May these words of my mouth and this meditation of my heart
be pleasing in your sight,
Lord, my Rock and my Redeemer.
I’d like to start tonight by with a quotation from a film that you may recognise:
“A fellow will remember a lot of things you wouldn’t think he’d remember. You take me. One day, back in 1896, I was crossing over to Jersey on the ferry, and as we pulled out, there was another ferry pulling in, and on it there was a girl waiting to get off. A white dress she had on. She was carrying a white parasol. I only saw her for one second. She didn’t see me at all, but I’ll bet a month hasn’t gone by since that I haven’t thought of that girl.”
That quotation is from the character Mr Bernstein in the film ‘Citizen Kane’. And it’s about a very powerful gift we have – that of memory. Tonight we remember those we have loved and from whom we see no longer. Mr Bernstein has a vivid and powerful memory of a split second of experience from when he was a young man; such is the power of memory. A smell, a piece of music, the sight of a dress in a shop window may all trigger our memories of those we have lost.
As Christians, we look at our memories, and our responses to those memories, with the faith, hope and comfort that comes from our relationship with Jesus Christ.
But when we lose friends and family, it can be desperately hard to find comfort even with our faith. We love and remember those who’ve died; we know that Jesus himself mourned deeply for the death of his friend Lazarus, even though he knew that he could bring him back. In Matthew’s gospel, we’re told:
“Are not two sparrows sold for a penny? And not one of them will fall to the ground apart from your Father. But even the hairs of your head are all numbered. Fear not, therefore; you are of more value than many sparrows.”
And we’re also reminded in John:
“Do not let your hearts be troubled. You believe in God; believe in Me as well. In My Father’s house are many rooms. If it were not so, would I have told you that I am going there to prepare a place for you? And if I go and prepare a place for you, I will come back and welcome you into My presence, so that you also may be where I am.”

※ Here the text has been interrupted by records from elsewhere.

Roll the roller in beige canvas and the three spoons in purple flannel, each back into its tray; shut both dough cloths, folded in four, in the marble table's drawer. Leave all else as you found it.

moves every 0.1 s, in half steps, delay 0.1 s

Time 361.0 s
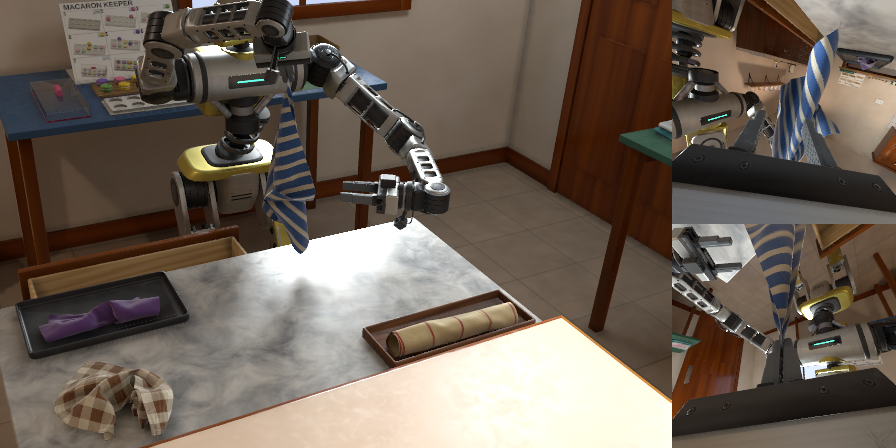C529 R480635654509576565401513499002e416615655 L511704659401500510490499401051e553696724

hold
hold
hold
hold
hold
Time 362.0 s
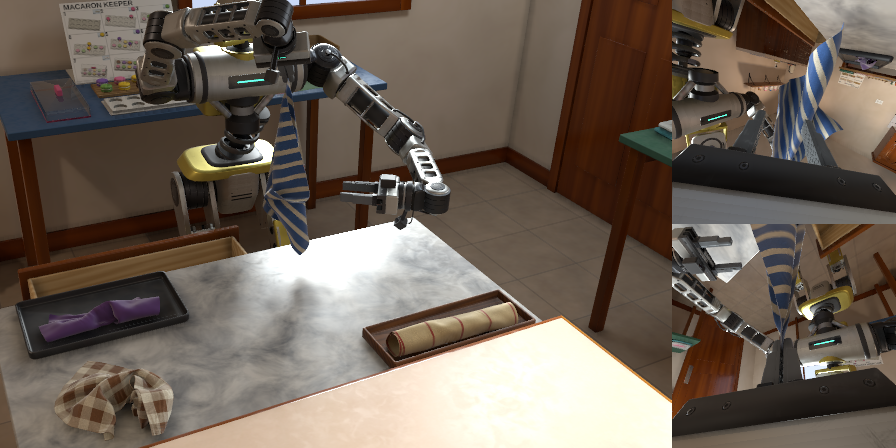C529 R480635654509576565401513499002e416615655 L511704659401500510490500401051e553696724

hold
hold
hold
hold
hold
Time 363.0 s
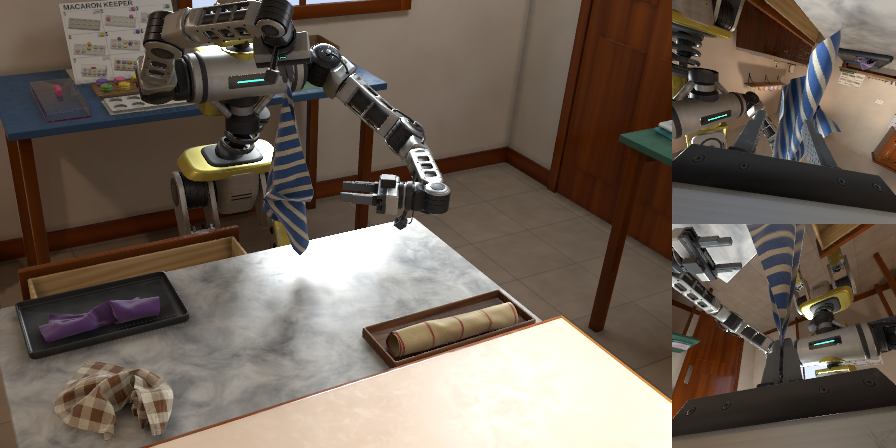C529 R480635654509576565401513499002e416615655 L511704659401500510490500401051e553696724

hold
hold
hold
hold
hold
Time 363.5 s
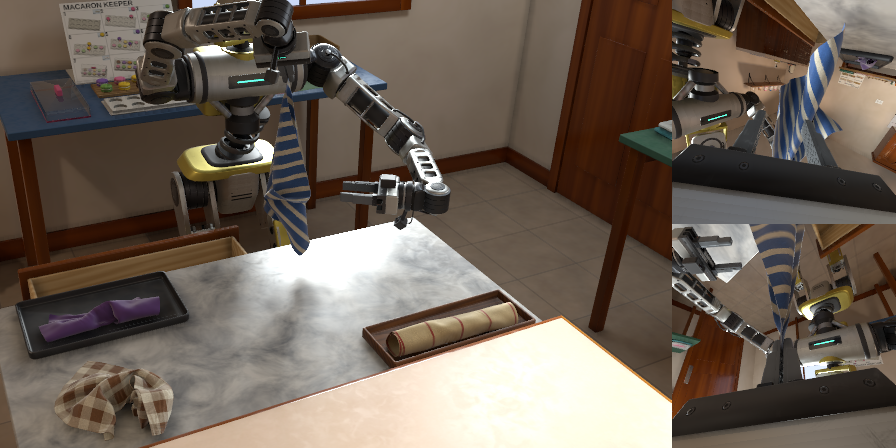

Our faith tells us that our loved ones are going ahead of us in to the closer presence of God. But despite our faith and the hope within it, when our loved ones die we still suffer.
Peter’s first letter is often referred to as a letter of hope in the midst of suffering. It’s addressed to Jewish and Gentile Christians in many places throughout Asia Minor, and he acknowledges that they will have to ‘suffer grief in all kinds of trials’ but that through these times of trial their faith will be refined and proved genuine.
When Peter says ‘He has given us a new birth in to a living hope’, ‘hope’ is loaded with a meaning for the readers of the letter than we might find surprising today. In scripture, hope doesn’t mean our current ‘wishful thinking’, but a firm conviction for the future – in this case, a firm belief that they will, like Jesus, be resurrected in to a new life.
The readers of the letter haven’t met Jesus; they’re not with him yet; but they love him all the same. And they’re told in this reading that they can rejoice in the knowledge that they’re protected by God’s power through their faith, until they get their ‘inheritance that can never perish, spoil or fade.’ – that of resurrection in to a new life in the presence of God.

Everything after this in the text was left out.